Hayali ömre bedel
“Bilgimiz eleştirel bir bulmacadır;
varsayımlardan oluşmuş bir ağ;
sarnılardan dokunmuş bir kumaş.”
(Karl Popper)
27 Şubat Perşembe günü İmralı heyetinin yaptığı açıklama ve peşi sıra gelen PKK’nin Öcalan’ın çağrısı doğrultusunda kendini feshedeceğini ilanının ardından ülkede kimi kesimler için barış rüzgarları esmiyor.
Kürt meselesi ve daha özel tarafıyla PKK meselesi, 2010’lu senelere dek ağırlıklı olarak seküler/sol entelijansiyanın barış tartışmaları ekseninde gündeme geldi.
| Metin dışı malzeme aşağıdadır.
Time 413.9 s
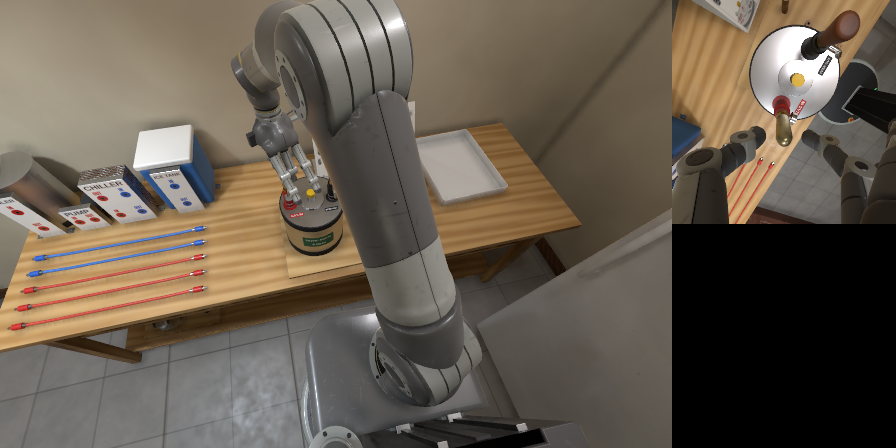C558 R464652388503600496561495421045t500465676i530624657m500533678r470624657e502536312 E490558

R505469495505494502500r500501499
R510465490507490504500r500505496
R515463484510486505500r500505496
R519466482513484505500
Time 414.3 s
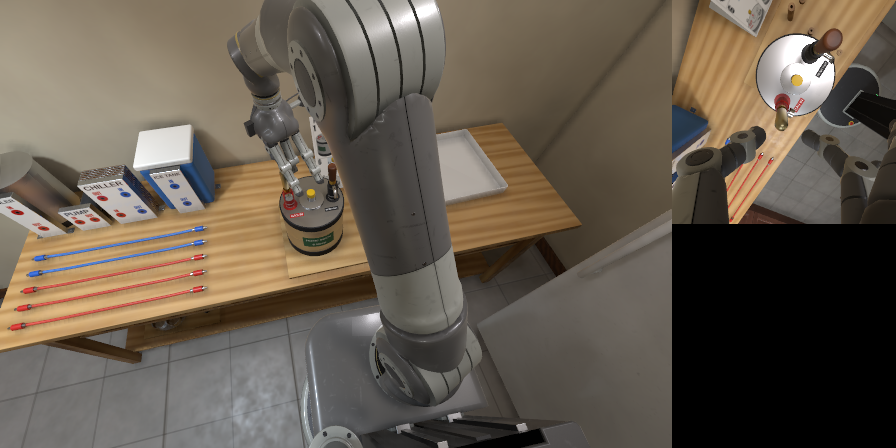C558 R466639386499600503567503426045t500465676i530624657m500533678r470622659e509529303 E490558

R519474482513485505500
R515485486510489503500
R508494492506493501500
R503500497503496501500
AK Parti iktidarı döneminde Oslo görüşmeleri, Demokratik Açılım ve Çözüm Süreci gerçekleştiğinde de yine aynı sivil toplum örgütlerinin aktif olarak barış ile ilgili çalışmalarının devam ettiğini söylemek mümkün. Fakat 2013 senesindeki Gezi kırılmasının ardından mesele değişti. Daha evvel Kürt meselesini ve çözümü önceliklendiren bazı grupların varsayımları yaşanan hakikatin önüne geçti. Sanılar, bilgiyi kuşattı ve barış hayallerde kalan, hakikileşme gücünü bulduğunda aktörleri sebebiyle uzaklaşılan bir romantizm oldu.
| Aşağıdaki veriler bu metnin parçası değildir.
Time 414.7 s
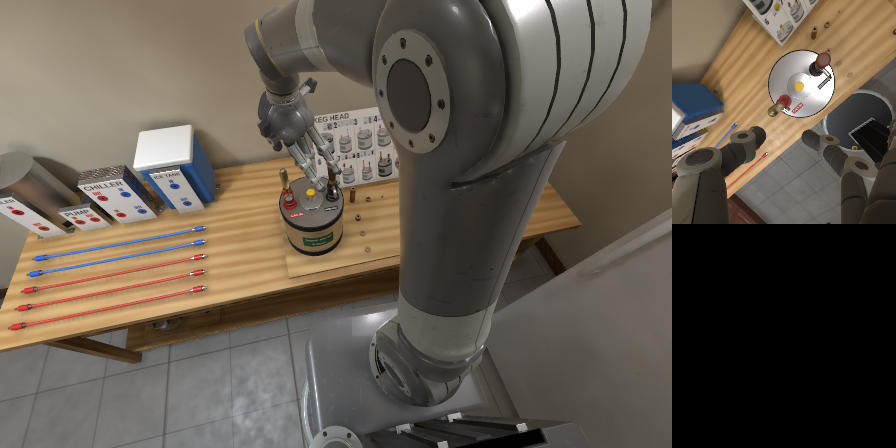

Bugün yeniden böyle bir ayrışma yaşıyoruz. Bir tarafın sanılarının kendi gerçekliğini oluşturmasıyla, mevcuttaki hakikatin görmezden gelinmesine ve ihtiyatlı karamsarlığa sebep oluyor.
Bunun bir diğer sebebi de mevcut iktidarın özellikle son 8 senedir despotik uygulamalarla toplumun nefes kanallarını daraltmasının yol açtığı iklim elbette. En basit konuda dahi toplantı ve gösteri yürüyüşleri yapılamaması, Osman Kavala’nın 7,5 senedir cezaevinde olması, Gezi heyulasının iktidar tarafından güncel tutma gayesiyle aramızda dolaştırılması, kayyumlar, her söze yönelik terör propagandası soruşturması diye listeyi uzatabiliriz.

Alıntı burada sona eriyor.